Types of whole life insurance
There are three basic types of whole life insurance: level premiums insurance, limited pay insurance and graded premiums insurance. Level premiums insurance offers the individual the premiums that are guaranteed never to rise. Limited pay insurance seizes the premiums when the insured person reaches certain age. For instance, a lot of insurance companies leave the policy in force when the person reaches 80 years but do not require pay them the premiums. This option is beneficial because usually older people that are already retired have less money. What is more, they spend more money on drugs and as a result live on a tight budget. Graded premium insurance requires the policyholder to pay lower premiums in the beginning. However, as the time goes by the premiums rises because the person gets older and his health deteriorates. Graded premiums is a good alternative for people that cannot afford to pay high premiums at the moment but plan that their income will allow them to pay altered premiums in the future.
Making the decision
The premiums of whole life insurance depend on a number of factors: age, physical and mental condition, level of investment chosen and death benefit required. Insurance companies use proprietary formulas that allow them to set correct prices for different people. Since whole life insurance will last for the whole life of the person, the older is the person when he joins whole life insurance the higher premiums he will pay. The premiums of whole life insurance sometimes can be twice as expensive as the premiums for term life insurance. As a result, it is advisable to make the decision whether to join or not this type insurance policy in the early age.
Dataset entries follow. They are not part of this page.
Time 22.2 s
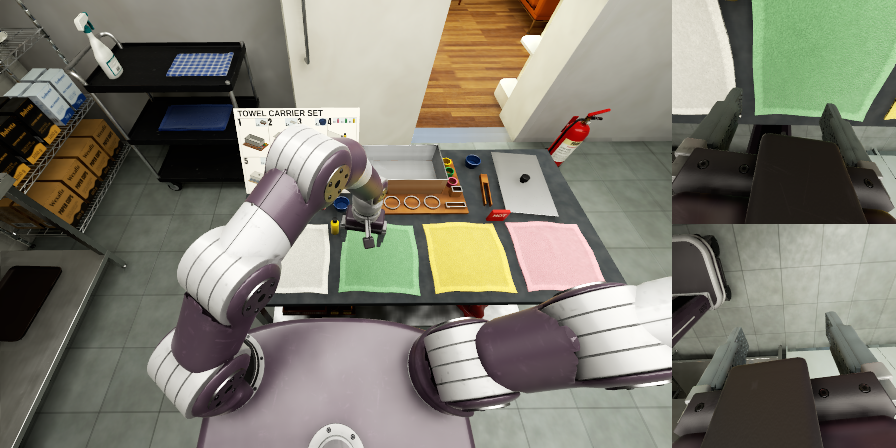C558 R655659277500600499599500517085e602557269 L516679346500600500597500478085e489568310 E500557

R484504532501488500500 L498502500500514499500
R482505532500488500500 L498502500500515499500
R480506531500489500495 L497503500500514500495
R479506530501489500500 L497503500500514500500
It is also important to remember that a person will only have one chance to choose this type of policy. Although, it is possible to exit whole life insurance polices, it is expensive because cash value is much smaller than the value of the premiums paid. Therefore, the decision whether to join whole life insurance and which life insurance provider to choose has to be made very carefully. It is advisable to carry out a thorough research and compare as much offers from whole life insurance companies as possible. A wise idea is to ask the advice from a reputable independent whole of market broker. Broker can help the individual to save time or even offer a more preferable alternative to whole life insurance.
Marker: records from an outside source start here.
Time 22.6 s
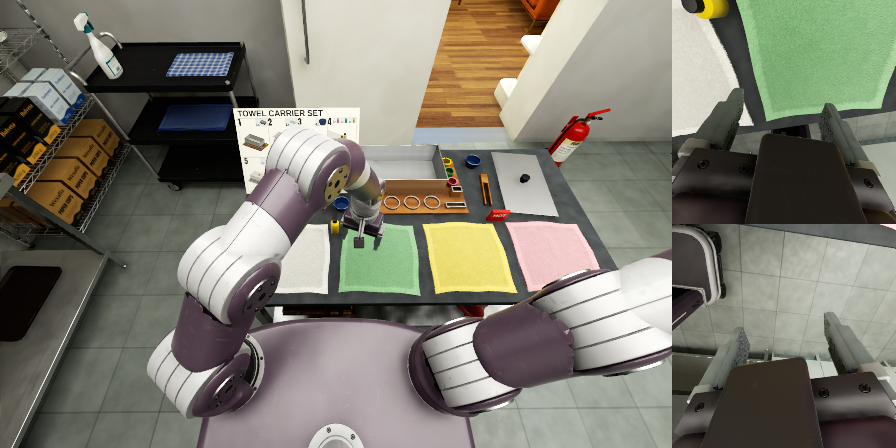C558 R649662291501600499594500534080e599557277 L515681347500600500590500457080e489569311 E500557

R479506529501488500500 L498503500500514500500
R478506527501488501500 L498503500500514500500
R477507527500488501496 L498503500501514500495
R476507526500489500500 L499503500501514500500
Last but not least, because whole life insurance lasts for a very long time it is important to choose a stable and reputable company with enough experience in investment. Ratings form financial institutions is a good way to find out about the financial soundness of the company. The best companies are rated AAA although different financial companies use slightly different schemes. However, it is important to remember that the highest rating from a financial institution does not guarantee that this company offers the best whole life insurance alternative.